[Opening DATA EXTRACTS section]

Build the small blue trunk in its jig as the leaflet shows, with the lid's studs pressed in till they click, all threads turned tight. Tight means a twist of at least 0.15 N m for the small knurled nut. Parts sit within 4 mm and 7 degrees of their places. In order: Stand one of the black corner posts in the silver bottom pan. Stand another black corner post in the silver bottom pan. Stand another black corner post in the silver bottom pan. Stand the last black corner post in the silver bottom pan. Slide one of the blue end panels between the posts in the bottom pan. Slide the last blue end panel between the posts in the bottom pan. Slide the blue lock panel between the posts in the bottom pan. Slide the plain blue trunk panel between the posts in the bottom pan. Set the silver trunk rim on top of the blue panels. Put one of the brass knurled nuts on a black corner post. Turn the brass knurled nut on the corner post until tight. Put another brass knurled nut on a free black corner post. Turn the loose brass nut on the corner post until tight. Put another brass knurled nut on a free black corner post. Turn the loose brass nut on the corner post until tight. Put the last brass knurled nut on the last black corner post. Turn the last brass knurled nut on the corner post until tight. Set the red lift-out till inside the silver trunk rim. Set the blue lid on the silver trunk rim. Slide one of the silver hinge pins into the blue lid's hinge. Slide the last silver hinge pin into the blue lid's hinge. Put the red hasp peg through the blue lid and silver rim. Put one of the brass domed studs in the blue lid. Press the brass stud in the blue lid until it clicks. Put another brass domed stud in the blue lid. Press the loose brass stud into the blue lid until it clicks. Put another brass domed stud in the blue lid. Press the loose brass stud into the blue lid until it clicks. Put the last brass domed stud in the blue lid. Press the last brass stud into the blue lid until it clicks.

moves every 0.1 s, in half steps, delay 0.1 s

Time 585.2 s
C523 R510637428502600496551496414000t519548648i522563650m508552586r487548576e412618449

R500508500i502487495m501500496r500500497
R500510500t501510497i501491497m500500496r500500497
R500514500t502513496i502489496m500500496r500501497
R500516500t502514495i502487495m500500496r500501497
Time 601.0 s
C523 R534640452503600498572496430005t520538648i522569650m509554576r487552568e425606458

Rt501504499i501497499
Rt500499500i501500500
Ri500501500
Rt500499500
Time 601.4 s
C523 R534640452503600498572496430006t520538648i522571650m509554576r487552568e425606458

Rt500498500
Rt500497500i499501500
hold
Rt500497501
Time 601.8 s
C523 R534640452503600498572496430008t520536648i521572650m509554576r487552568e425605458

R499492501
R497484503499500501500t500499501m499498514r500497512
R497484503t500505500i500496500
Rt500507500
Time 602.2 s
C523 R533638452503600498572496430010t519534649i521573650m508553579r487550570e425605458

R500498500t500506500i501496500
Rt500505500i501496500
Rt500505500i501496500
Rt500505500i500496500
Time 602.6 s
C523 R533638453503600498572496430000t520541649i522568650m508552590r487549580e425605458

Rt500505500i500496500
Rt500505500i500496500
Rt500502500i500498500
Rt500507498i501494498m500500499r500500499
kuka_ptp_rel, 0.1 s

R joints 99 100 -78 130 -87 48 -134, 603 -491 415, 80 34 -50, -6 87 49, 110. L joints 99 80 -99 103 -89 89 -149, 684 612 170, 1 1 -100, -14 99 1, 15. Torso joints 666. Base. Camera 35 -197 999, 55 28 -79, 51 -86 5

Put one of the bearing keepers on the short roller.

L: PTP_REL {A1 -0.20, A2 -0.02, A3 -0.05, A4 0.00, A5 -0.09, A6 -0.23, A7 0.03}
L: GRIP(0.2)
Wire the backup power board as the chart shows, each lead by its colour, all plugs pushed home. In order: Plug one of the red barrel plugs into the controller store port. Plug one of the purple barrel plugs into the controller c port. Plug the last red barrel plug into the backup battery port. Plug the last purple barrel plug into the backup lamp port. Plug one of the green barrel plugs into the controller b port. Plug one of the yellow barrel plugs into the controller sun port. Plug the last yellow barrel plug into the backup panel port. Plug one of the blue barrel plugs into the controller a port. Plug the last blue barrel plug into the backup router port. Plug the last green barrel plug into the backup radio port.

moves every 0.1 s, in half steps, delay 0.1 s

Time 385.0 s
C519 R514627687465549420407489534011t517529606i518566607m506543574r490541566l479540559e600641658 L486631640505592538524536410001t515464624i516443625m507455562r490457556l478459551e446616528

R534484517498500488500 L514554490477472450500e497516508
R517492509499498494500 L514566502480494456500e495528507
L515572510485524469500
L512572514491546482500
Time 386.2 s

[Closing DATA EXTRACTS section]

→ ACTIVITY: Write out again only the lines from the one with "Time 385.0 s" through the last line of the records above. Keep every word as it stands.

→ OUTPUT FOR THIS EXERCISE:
Time 385.0 s
C519 R514627687465549420407489534011t517529606i518566607m506543574r490541566l479540559e600641658 L486631640505592538524536410001t515464624i516443625m507455562r490457556l478459551e446616528

R534484517498500488500 L514554490477472450500e497516508
R517492509499498494500 L514566502480494456500e495528507
L515572510485524469500
L512572514491546482500
Time 386.2 s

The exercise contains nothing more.